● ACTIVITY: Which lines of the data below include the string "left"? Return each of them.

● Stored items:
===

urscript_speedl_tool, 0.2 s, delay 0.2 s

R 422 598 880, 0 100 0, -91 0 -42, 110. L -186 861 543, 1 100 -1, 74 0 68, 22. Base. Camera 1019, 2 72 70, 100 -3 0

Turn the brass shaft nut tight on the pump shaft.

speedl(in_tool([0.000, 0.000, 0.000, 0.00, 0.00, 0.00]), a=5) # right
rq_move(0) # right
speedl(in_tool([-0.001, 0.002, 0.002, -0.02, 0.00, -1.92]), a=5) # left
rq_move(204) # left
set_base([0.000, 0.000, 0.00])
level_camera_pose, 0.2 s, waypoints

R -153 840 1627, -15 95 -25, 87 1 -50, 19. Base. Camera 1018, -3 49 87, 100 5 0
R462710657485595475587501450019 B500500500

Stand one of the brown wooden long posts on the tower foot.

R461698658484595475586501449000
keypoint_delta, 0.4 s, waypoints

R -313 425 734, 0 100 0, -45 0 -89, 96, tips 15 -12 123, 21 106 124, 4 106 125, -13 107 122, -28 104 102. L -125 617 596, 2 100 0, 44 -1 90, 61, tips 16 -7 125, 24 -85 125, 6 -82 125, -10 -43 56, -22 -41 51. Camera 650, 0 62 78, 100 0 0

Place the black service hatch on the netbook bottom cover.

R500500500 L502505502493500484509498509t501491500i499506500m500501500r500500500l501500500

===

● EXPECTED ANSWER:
speedl(in_tool([-0.001, 0.002, 0.002, -0.02, 0.00, -1.92]), a=5) # left
rq_move(204) # left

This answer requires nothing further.